Taxon sampling information of astragalus and its adulterants.

Experiment number speciesSampling spot
S1-S5 Astragalus membranaceus ShaanxiChina
SD1-SD9 Astragalus membranaceus ShaanxiChina
GS1-GS6 Astragalus mongholicus Gansu China
NM1-NM10 Astragalus mongholicus NeimengChina
SX1-SX10 Astragalus mongholicus Shanxi China
HHQ1-HHQ7 Astragalus chinensis BeijingChina
CY1-CY6 Astragalus scaberrimus BeijingChina
JK1-JK3 Malva pusilla ShaanxiChina
MX Medicago sativa ShaanxiChina
HH1-HH7 Melilotus officinalis ShaanxiChina
HQ1-HQ12 Hedysarum polybotrys GansuChina
XJ Astragalus adsurgens BeijingChina

2.2. DNA Extraction, PCR Amplification, and Sequencing

The material specimens were naturally dried and 30 mg of dried plant material was used for the DNA extraction. Samples were rubbed for two minutes at a frequency of 30 r/s in a FastPrep bead mill (Retsch MM400, Germany), and total genomic DNA was isolated from the crushed material according to the manufacturer's instructions (Plant Genomic DNA Kit, Tiangen Biotech Co., China). We made the following modifications to the protocol: chloroform was diluted with isoamyl alcohol (24 : 1 in the same volume) and buffer solution GP2 with isopropanol (same volume). The powder, 700 μL of 65°C GP1, and 1 μL β-mercaptoethanol were mixed for 10–20 s before being incubated for 60 minutes at 65°C. Then, 700 μL of the chloroform:isoamyl alcohol mixture was added and the solution was centrifuged for 5 minutes at 12000 rpm (~13400 ×g).
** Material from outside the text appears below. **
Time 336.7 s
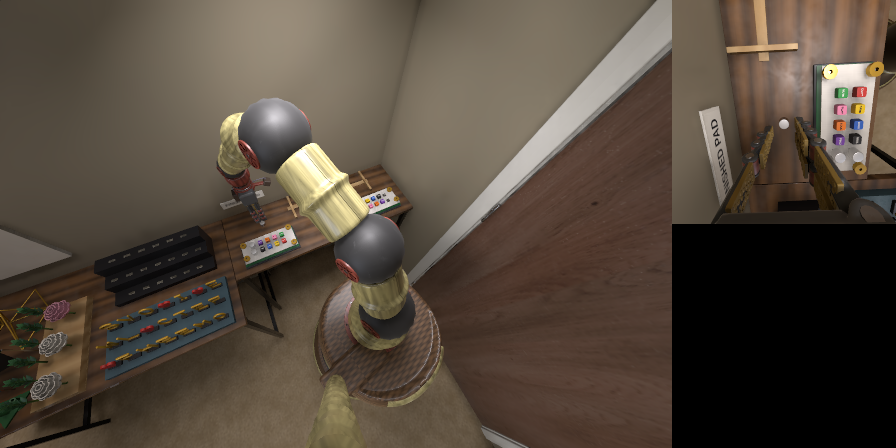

Supernatant was removed and placed into a new tube before adding 700 μL isopropanol and blending for 15–20 minutes. The mixture was centrifuged in CB3 spin columns for 40 s at 12000 rpm. The filtrate was discarded and 500 μL GD (adding quantitative anhydrous ethanol before use) was added before centrifuging at 12000 rpm for 40 s. The filtrate was discarded and 700 μL PW (adding quantitative anhydrous ethanol before use) was used to wash the membrane before centrifuging for 40 s at 12000 rpm. This step was repeated with 500 μL PW, followed by a final centrifuge for 2 minutes at 12000 rpm to remove residual wash buffer. The spin column was dried at room temperature for 3–5 minutes and then centrifuged for 2 minutes at 12000 rpm to obtain the total DNA. General PCR reaction conditions and universal DNA barcode primers were used for the ITS, ITS2, and psbA-trnH barcodes, as presented in Table 2 [24-26]. PCR amplification was performed on 25-μL reaction mixtures containing 2 μL DNA template (20–100 ng), 8.5 μL ddH2O, 12.5 μL 2× Taq PCR Master Mix (Beijing TransGen Biotech Co., China), and 1/1-μL forward/reverse (F/R) primers (2.5 μM). The reaction mixtures were amplified in a 9700 GeneAmp PCR system (Applied Biosystems, USA). Amplicons were visualized by electrophoresis on 1% agarose gels. Purified PCR products were sequenced in both directions using the ABI 3730XL sequencer (Applied Biosystems, USA).
Table 2

Primers and PCR reaction conditions.

Primer namePrimer sequences (5′-3′)PCR reaction condition
ITS2
 2FATGCGATACTTGGTGTGAAT94°C 5 min;
 3RGACGCTTCTCCAGACTACAAT94°C 30 s, 56°C 30 s,72°C 45 s, 40 cycles;72°C 10 min;
ITS
 4RTCCTCCGCTTATTGATATGC94°C 5 min;
 5FGGAAGTAAAAGTCGTAACAAGG94°C 1 min, 50°C 1 min, 72°C 1.5 min + 3 s/cycle, 30 cycles;72°C 7 min;
psbA
 fwdPAGTTATGCATGAACGTAATGCTC94°C 4 min;
trnH
 rev THCGCGCATGGTGGATTCACAATCC94°C 30 s, 55°C 1 min, 72°C 1 min, 35 cycles; 72°C 10 min;

2.3. Sequence Assembly, Alignment, and Analysis

Sequencing peak diagrams were obtained and proofread, and then contigs were assembled using a CodonCode Aligner 5.0.1 (CodonCode Co., USA). Complete ITS2 sequences were obtained using the HMMer annotation method, based on the Hidden Markov model (HMM) [27]. All of the sequences were aligned using ClustalW, in combination with 317 sequences from six commonly used barcodes (ITS2, ITS, psbA-trnH, matK, rbcL, and COI), which were downloaded from the GenBank database (Table 3). Sequence genetic distance and GC content were calculated using the maximum composite likelihood model. Maximum likelihood (ML) trees were constructed based on the Tamura-Nei model, and bootstrap tests were conducted using 1000 repeats to assess the confidence of the phylogenetic relationships by MEGA 6.0 software [28]. The barcoding gap, defined as the spacer region between intra- and interspecific genetic variations, and identification efficiency, based on BLAST1 and K2P nearest distance, were performed by the Perl language algorithm (Putty) [25, 29, 30].
Table 3

Sequences from GenBank for identifying Astragalus and its adulterants.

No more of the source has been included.